È un’esperienza visiva e sensoriale, un’opera dal linguaggio nuovo, quella di Francesco Thérèse, artista romano, che si divide tra cinema, scrittura, performance e videoarte. Da sempre attratto dallo Spazio e dalla figura dell’astronauta, con il cortometraggio BLUE (2019) – selezionato, nel 2020, all’Asolo Film Festival – indaga il legame fra l’essere umano e le leggi che regolano il cosmo, all’interno di una quotidianità riconoscibile, in un non luogo e un non tempo universali.

In continua espansione, BLUE stesso dà vita a RE:BLUE. Presentato come evento speciale alla IV edizione del Pigneto Film Festival, è la versione performativa del suo lavoro precedente, ma anche una giusta sintesi della tensione artistica globale di Thérèse, ancor più autoriale che sperimentale. È un invito al pubblico ad abbandonarsi all’irripetibilità e all’estemporaneità dell’interazione: un percorso immersivo, intimo e condiviso, focalizzato sulle scene più significative del suo racconto non racconto cinematografico. Un’installazione vivente che lascia il pubblico libero di muoversi, orientarsi e confrontarsi – con sé, con l’altro e con le proprie sensibilità – laddove i confini e i paradigmi tra realtà e mondi altri si dilatano, unendo e trasformando le interazioni fra spazi(o), persone e oggetti, in modi del tutto inaspettati e non pianificati.
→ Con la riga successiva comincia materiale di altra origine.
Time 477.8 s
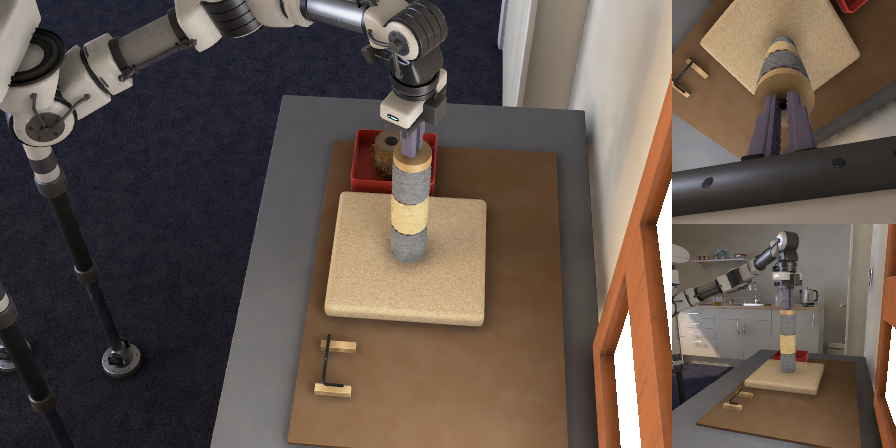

Inizia da BLUE, passa per Sinfonia di Pini e Pignatte, IN | there e visual HAIKU fino ad arrivare a RE:BLUE: Francesco Thérèse racconta la sua (video)arte, ripercorrendo ogni pezzetto di pianeti, stelle, galassie, energia e materia che hanno contribuito alla nascita dell’Universo (RE:)BLUE. Protagonista imprescindibile, la visione intima e personale dell’essere umano.

Francesco Thérèse / foto © Walter Profilo

BLUE è “un inno all’essere umano”. Che altro è BLUE?
BLUE per me ha vari strati, diversi livelli di lettura. È il punto di incontro tra l’essere umano e il cosmo. È il primo episodio di una trilogia e ognuno, a suo modo, tratta questa dinamica: è un grosso contenitore dentro il quale si collocano gli altri due episodi (scritti ma non ancora girati). Alcuni personaggi di BLUE si ritrovano anche nel secondo e nel terzo, infatti. Mi piace creare un contesto macro: è lì che si muovono i personaggi. Non finisce tutto con un singolo lavoro: RE:BLUE ne è l’esempio, è l’Universo in continua espansione.

Perché questo titolo? 
Le ragioni sono due: è un omaggio al Blue Klain e quindi a Yves Klein, artista dello spazialismo. Il foulard finale in BLUE, infatti, fa da gancio mentre ci ritroviamo davanti alla vetrata ed è quanto di più vicino ci sia proprio a quel blu. La seconda ragione è del tutto inconscia: moltissimo della mia formazione emotiva, e quindi artistica, lo devo ai R.E.M. e Blue è anche il titolo dell’ultimo brano del loro ultimo disco. Un altro omaggio che riconosco, casuale ma non troppo: il mio lavoro è permeato da tutto ciò che ho imparato e che mi è stato trasmesso anche con la loro musica.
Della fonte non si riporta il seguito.